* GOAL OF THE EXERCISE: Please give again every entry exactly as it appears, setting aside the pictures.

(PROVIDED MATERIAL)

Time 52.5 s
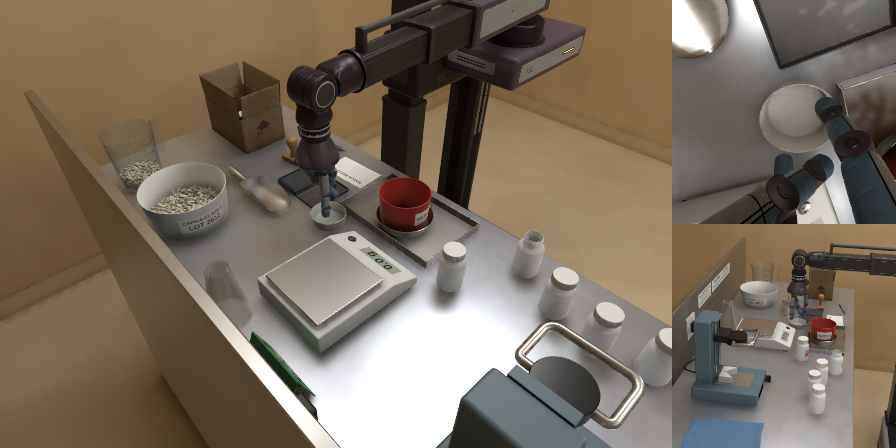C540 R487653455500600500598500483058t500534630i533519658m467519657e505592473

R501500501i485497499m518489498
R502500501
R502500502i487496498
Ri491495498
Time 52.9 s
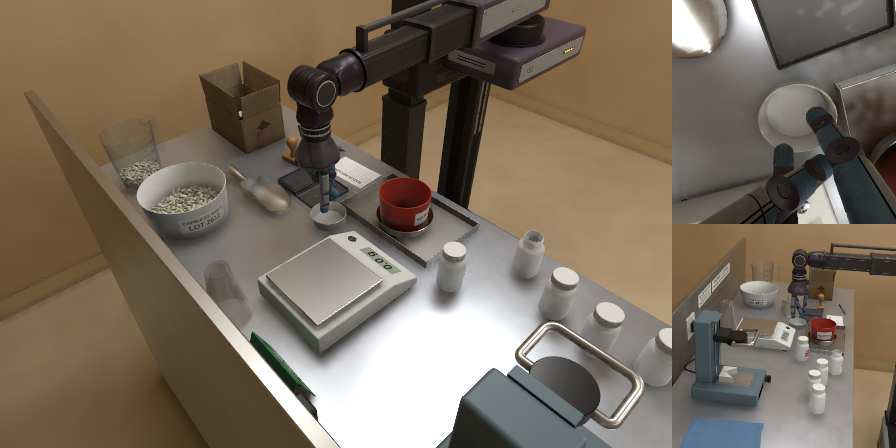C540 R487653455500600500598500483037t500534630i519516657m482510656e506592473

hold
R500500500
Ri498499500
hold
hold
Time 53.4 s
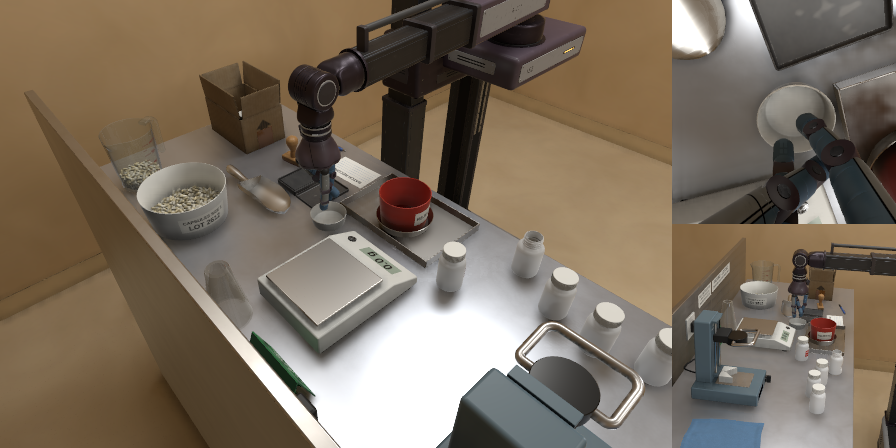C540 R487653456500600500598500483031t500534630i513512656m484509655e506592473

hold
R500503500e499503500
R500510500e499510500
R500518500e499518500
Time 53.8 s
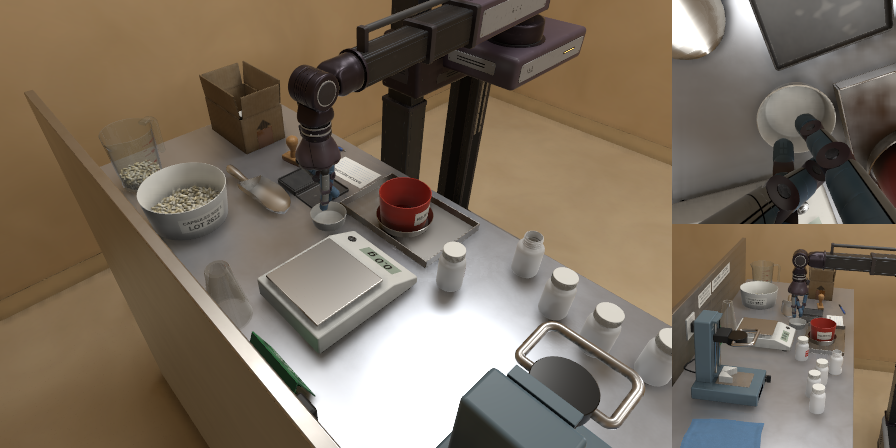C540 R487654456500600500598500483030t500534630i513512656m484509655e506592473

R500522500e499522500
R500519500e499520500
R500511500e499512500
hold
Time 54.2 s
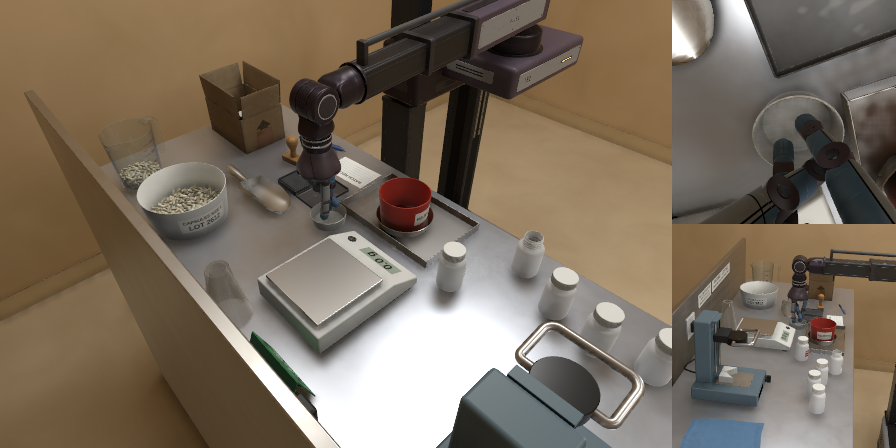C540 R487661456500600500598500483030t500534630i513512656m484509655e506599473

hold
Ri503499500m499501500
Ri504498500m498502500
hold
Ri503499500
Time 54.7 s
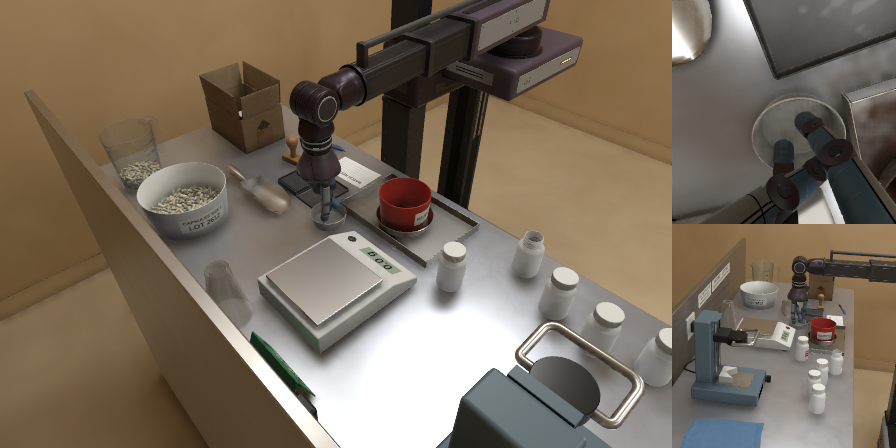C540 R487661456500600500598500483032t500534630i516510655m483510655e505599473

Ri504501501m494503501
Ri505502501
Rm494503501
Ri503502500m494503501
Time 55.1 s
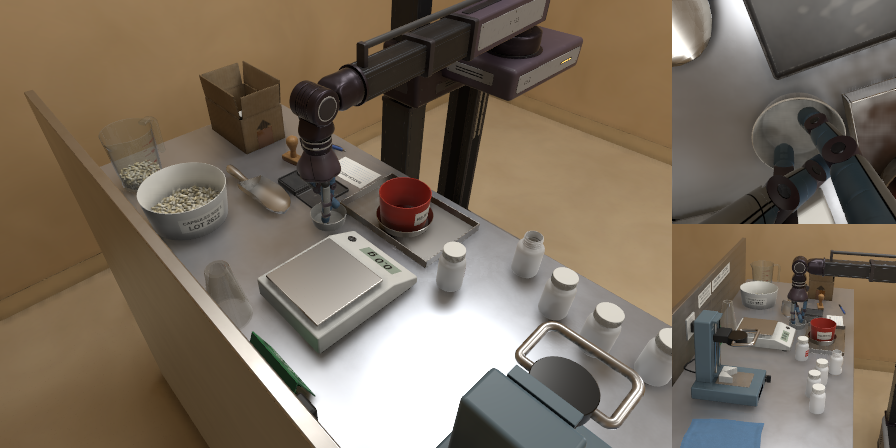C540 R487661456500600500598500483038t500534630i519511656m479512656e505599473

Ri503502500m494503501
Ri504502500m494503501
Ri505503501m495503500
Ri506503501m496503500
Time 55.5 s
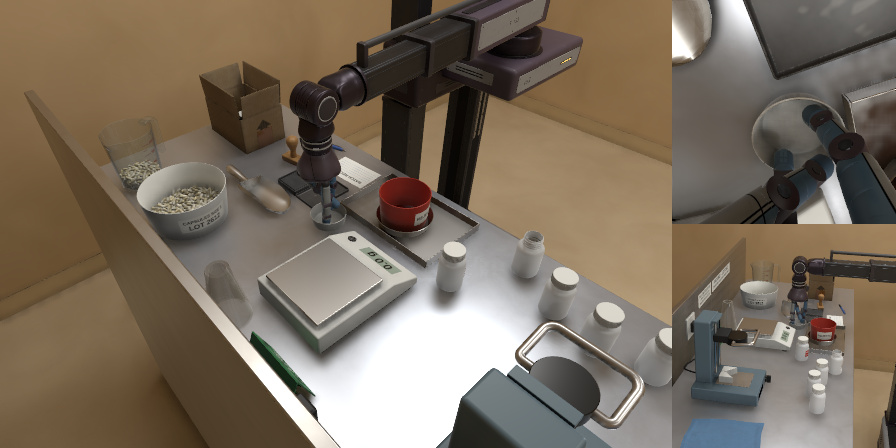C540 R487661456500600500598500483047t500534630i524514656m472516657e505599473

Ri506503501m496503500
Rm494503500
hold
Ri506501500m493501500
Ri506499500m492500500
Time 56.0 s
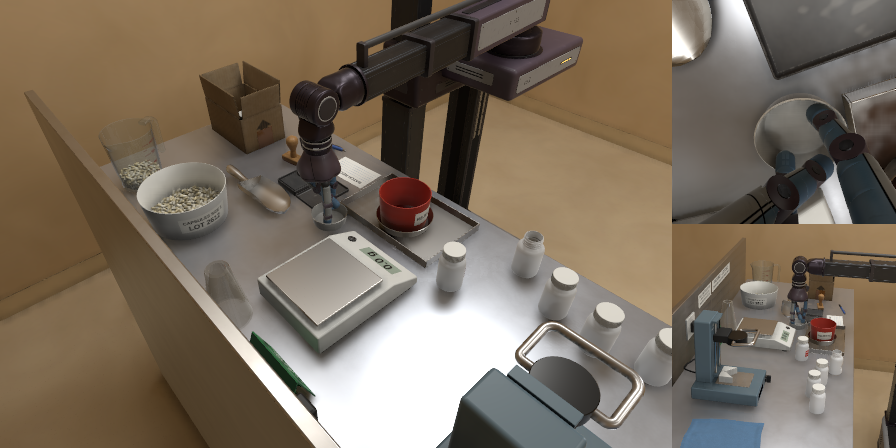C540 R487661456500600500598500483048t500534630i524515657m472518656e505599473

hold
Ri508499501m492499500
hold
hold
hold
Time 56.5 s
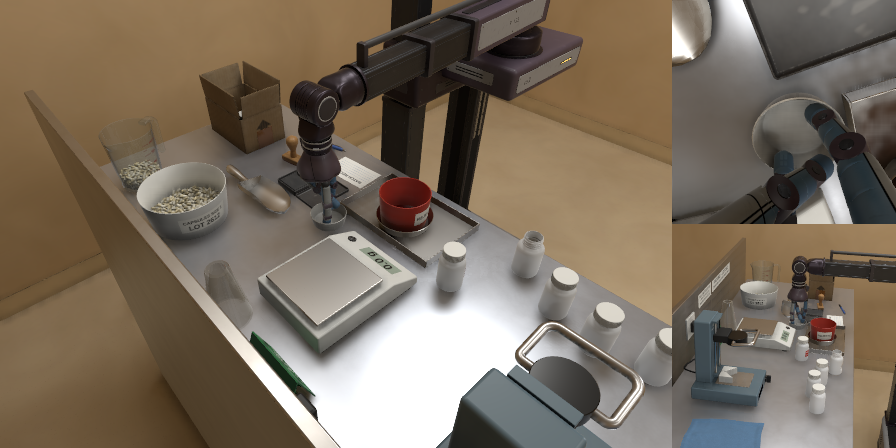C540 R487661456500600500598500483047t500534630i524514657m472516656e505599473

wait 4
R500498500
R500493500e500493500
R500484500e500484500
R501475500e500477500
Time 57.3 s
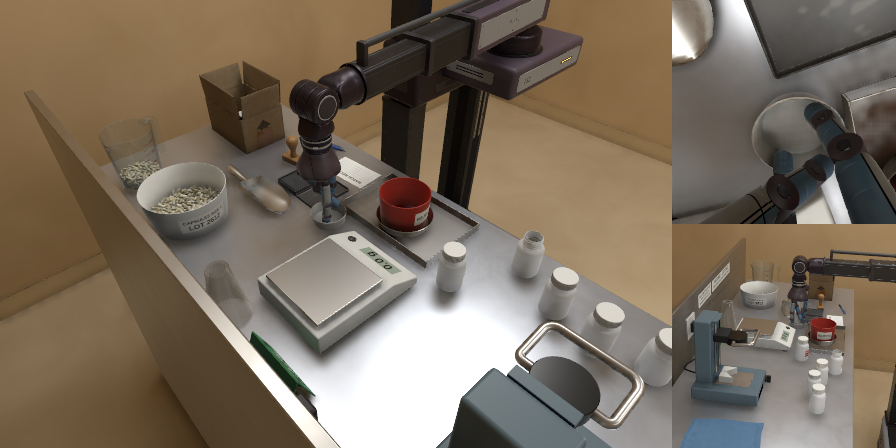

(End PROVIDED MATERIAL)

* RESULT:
Time 52.5 s
C540 R487653455500600500598500483058t500534630i533519658m467519657e505592473

R501500501i485497499m518489498
R502500501
R502500502i487496498
Ri491495498
Time 52.9 s
C540 R487653455500600500598500483037t500534630i519516657m482510656e506592473

hold
R500500500
Ri498499500
hold
hold
Time 53.4 s
C540 R487653456500600500598500483031t500534630i513512656m484509655e506592473

hold
R500503500e499503500
R500510500e499510500
R500518500e499518500
Time 53.8 s
C540 R487654456500600500598500483030t500534630i513512656m484509655e506592473

R500522500e499522500
R500519500e499520500
R500511500e499512500
hold
Time 54.2 s
C540 R487661456500600500598500483030t500534630i513512656m484509655e506599473

hold
Ri503499500m499501500
Ri504498500m498502500
hold
Ri503499500
Time 54.7 s
C540 R487661456500600500598500483032t500534630i516510655m483510655e505599473

Ri504501501m494503501
Ri505502501
Rm494503501
Ri503502500m494503501
Time 55.1 s
C540 R487661456500600500598500483038t500534630i519511656m479512656e505599473

Ri503502500m494503501
Ri504502500m494503501
Ri505503501m495503500
Ri506503501m496503500
Time 55.5 s
C540 R487661456500600500598500483047t500534630i524514656m472516657e505599473

Ri506503501m496503500
Rm494503500
hold
Ri506501500m493501500
Ri506499500m492500500
Time 56.0 s
C540 R487661456500600500598500483048t500534630i524515657m472518656e505599473

hold
Ri508499501m492499500
hold
hold
hold
Time 56.5 s
C540 R487661456500600500598500483047t500534630i524514657m472516656e505599473

wait 4
R500498500
R500493500e500493500
R500484500e500484500
R501475500e500477500
Time 57.3 s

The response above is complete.